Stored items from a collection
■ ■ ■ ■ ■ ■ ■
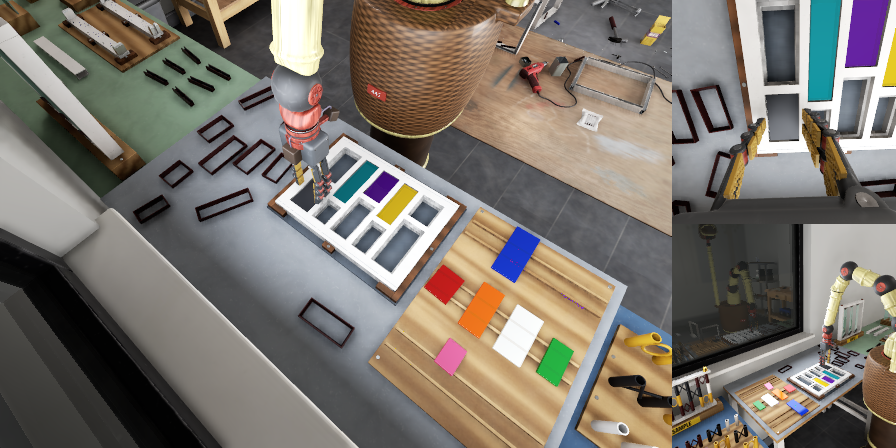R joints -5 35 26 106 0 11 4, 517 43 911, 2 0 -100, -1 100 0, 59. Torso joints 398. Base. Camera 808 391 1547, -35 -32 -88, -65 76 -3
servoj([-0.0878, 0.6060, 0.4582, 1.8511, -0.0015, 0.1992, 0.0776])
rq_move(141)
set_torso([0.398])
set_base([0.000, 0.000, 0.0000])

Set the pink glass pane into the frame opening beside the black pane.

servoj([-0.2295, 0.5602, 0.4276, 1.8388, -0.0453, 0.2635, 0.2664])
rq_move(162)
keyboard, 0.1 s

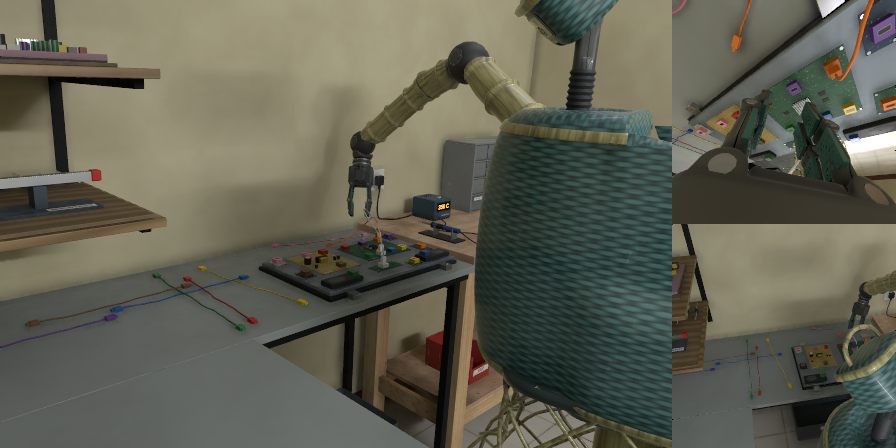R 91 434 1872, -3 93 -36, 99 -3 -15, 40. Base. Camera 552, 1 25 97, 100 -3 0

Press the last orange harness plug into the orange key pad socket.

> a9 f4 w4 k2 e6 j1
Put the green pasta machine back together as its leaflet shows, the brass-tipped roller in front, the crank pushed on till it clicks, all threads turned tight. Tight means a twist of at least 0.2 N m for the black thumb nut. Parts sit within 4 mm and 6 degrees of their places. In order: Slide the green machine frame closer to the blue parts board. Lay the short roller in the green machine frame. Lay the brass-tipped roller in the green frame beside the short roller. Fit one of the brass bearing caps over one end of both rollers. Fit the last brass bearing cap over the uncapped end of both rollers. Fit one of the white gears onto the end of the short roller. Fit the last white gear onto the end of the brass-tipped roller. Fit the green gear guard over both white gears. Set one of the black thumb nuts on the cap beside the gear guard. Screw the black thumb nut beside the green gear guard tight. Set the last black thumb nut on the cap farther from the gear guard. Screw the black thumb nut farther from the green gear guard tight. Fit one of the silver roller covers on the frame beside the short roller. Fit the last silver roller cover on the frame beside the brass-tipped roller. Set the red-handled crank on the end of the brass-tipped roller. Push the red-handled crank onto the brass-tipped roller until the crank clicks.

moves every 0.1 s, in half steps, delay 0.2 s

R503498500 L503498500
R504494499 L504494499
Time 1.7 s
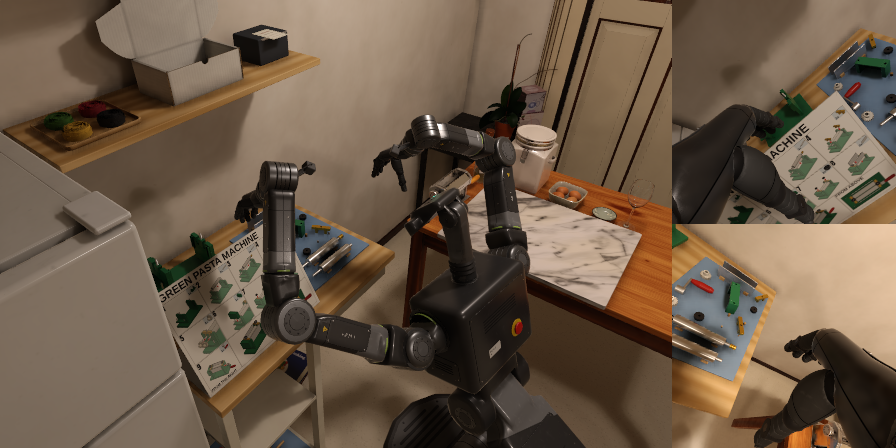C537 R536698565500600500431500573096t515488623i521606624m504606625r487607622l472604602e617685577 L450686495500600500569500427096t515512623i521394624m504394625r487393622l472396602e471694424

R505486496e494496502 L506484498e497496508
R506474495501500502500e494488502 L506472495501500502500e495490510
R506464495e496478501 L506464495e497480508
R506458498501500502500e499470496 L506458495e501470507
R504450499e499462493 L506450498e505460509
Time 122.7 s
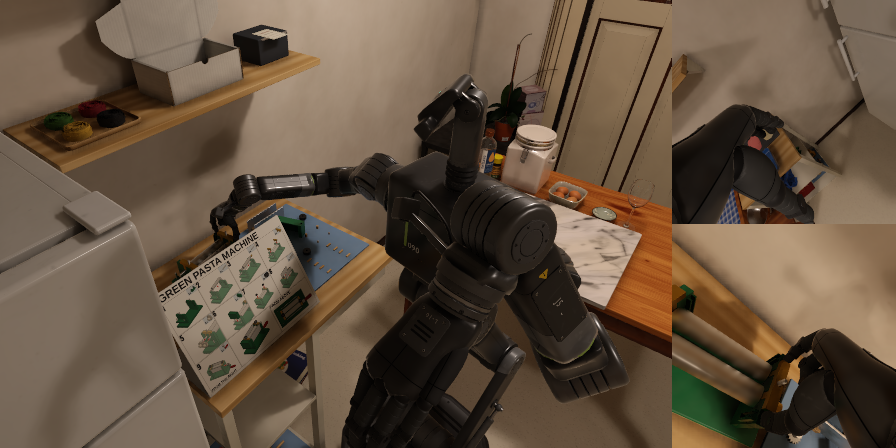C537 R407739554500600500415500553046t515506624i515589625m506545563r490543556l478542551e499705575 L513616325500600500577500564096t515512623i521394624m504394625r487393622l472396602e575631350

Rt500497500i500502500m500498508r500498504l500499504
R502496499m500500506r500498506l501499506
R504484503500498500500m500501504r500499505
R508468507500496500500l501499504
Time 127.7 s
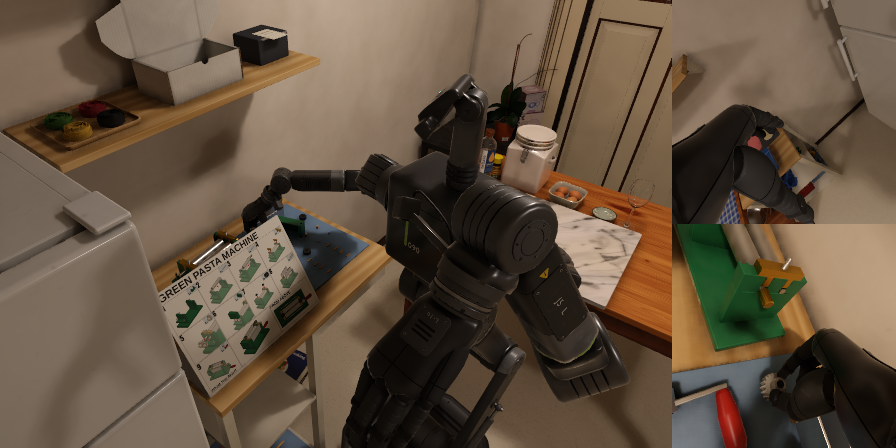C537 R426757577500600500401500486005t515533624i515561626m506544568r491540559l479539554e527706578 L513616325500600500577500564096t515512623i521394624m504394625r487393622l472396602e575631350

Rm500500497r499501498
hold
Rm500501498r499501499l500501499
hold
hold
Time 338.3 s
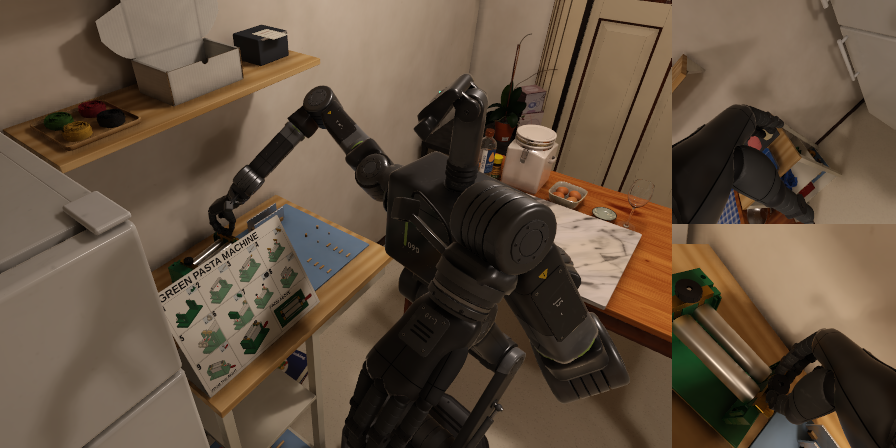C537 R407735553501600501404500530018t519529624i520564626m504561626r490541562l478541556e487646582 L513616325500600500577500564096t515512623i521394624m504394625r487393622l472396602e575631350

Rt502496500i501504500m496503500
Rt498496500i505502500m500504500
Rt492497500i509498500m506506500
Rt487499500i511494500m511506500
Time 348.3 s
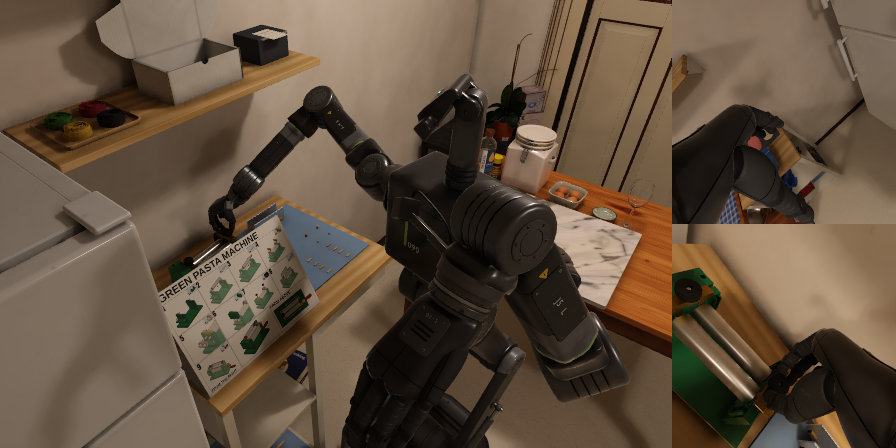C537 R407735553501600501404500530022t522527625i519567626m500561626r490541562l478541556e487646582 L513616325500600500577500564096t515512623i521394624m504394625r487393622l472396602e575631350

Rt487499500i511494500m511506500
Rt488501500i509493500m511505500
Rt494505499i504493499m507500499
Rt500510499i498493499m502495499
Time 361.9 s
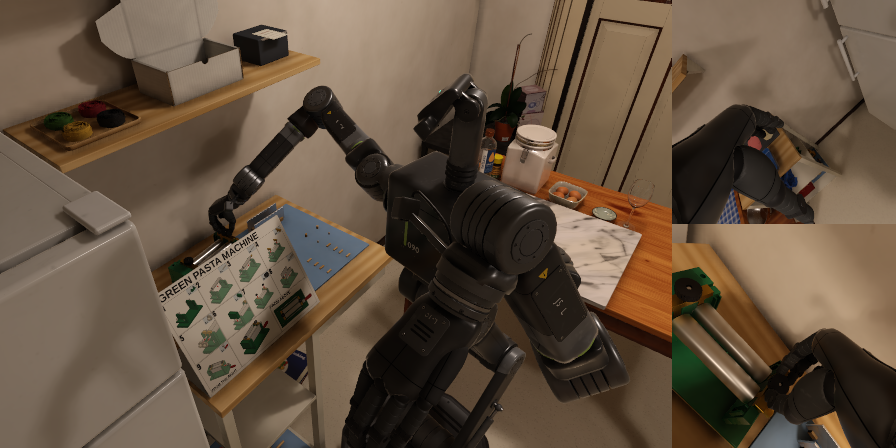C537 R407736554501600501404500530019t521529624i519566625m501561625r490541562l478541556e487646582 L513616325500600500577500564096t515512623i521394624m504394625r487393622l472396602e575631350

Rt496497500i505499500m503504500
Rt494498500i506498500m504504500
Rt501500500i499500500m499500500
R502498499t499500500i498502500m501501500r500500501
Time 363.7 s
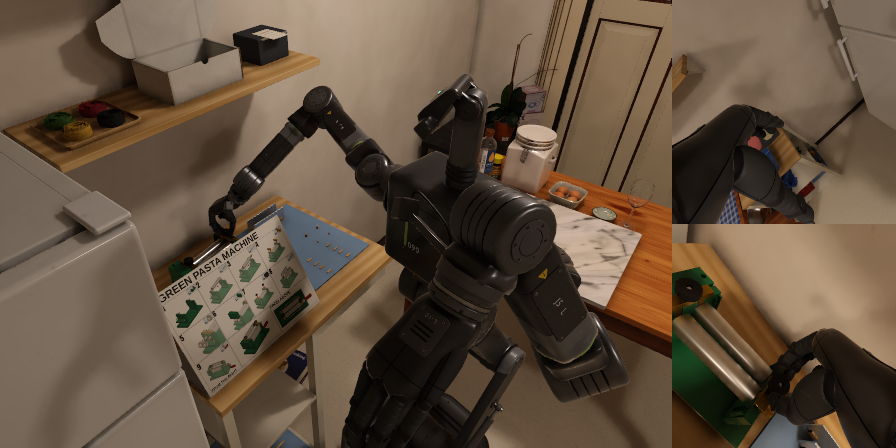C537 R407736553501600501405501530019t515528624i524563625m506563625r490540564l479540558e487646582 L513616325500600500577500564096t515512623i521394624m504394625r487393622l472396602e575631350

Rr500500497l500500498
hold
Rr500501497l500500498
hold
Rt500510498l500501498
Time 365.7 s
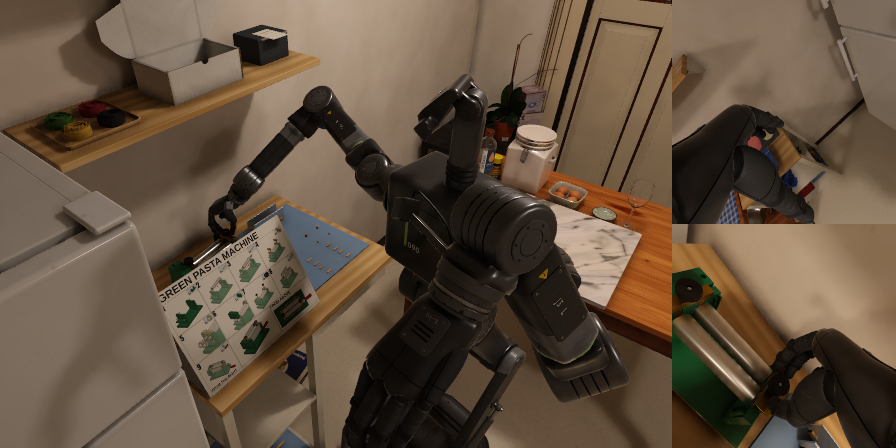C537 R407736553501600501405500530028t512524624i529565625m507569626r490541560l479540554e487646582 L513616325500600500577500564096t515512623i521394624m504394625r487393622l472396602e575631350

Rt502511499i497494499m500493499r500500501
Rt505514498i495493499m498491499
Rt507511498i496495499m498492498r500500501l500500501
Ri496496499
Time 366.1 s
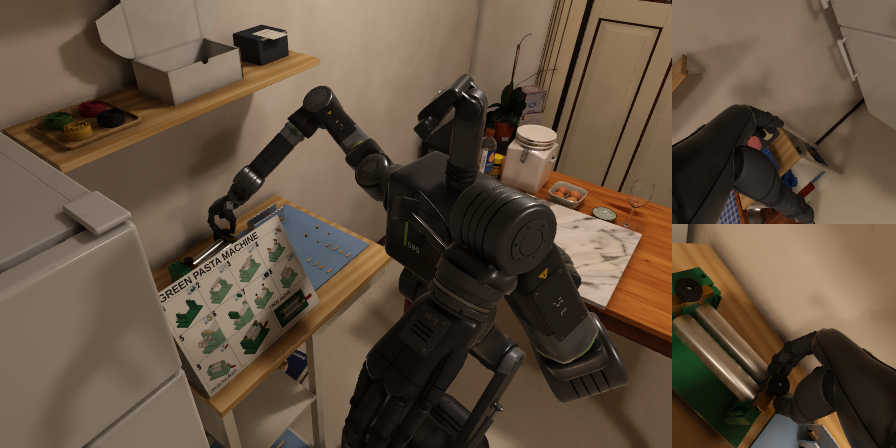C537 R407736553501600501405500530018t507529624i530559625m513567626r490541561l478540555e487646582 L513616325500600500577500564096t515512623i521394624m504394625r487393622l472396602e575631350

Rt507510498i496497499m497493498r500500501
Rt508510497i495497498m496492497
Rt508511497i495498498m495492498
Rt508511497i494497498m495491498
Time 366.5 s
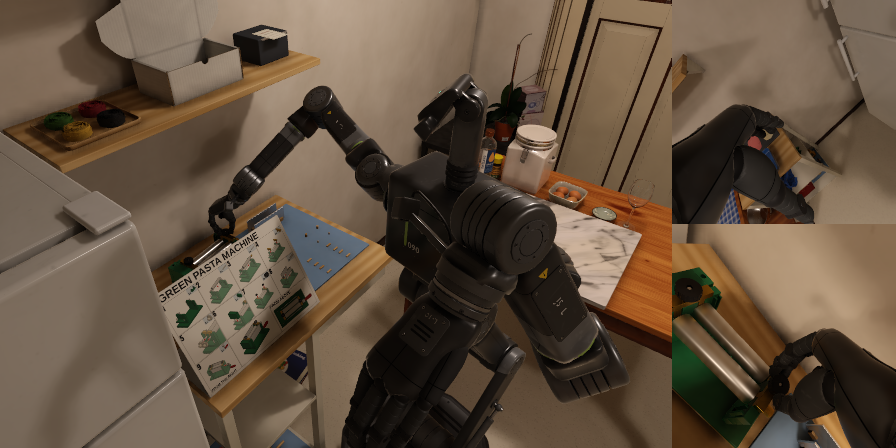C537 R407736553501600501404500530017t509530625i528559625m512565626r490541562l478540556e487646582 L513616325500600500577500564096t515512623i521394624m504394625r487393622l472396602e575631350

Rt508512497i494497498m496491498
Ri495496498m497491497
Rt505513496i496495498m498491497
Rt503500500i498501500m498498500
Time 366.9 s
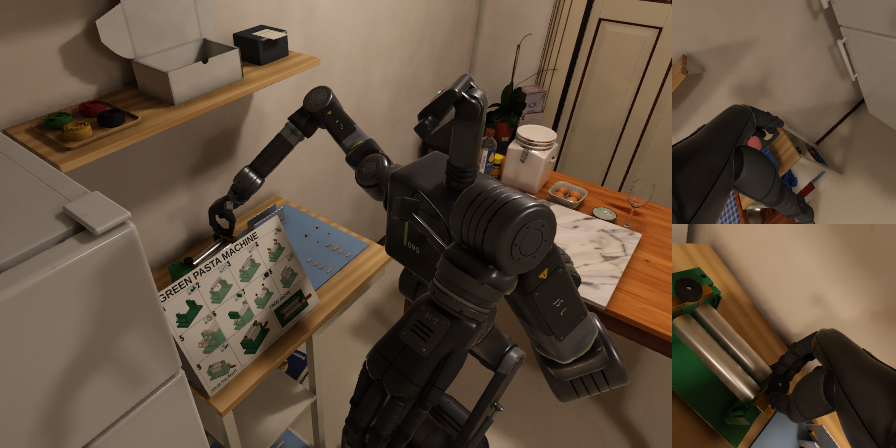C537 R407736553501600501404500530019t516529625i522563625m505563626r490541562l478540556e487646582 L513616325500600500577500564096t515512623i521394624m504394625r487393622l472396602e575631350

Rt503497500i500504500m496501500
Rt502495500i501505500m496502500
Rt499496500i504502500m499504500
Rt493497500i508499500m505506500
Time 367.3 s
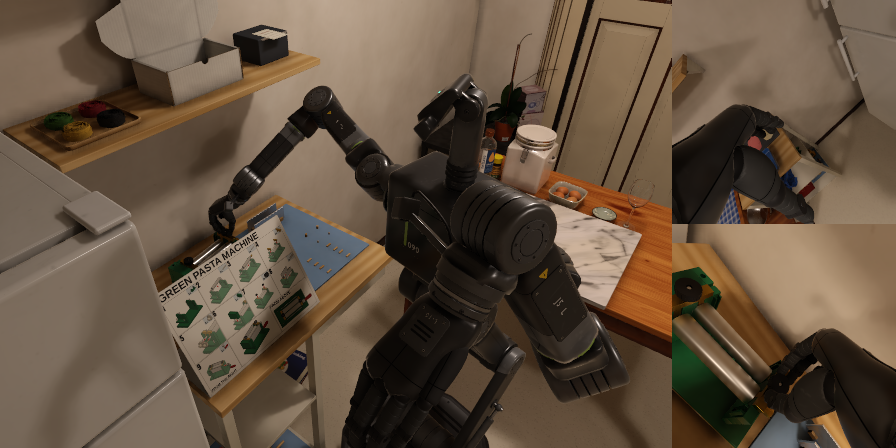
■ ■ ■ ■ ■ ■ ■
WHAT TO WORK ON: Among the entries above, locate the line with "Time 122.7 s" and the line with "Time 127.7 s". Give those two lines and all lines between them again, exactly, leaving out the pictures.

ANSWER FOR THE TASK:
Time 122.7 s
C537 R407739554500600500415500553046t515506624i515589625m506545563r490543556l478542551e499705575 L513616325500600500577500564096t515512623i521394624m504394625r487393622l472396602e575631350

Rt500497500i500502500m500498508r500498504l500499504
R502496499m500500506r500498506l501499506
R504484503500498500500m500501504r500499505
R508468507500496500500l501499504
Time 127.7 s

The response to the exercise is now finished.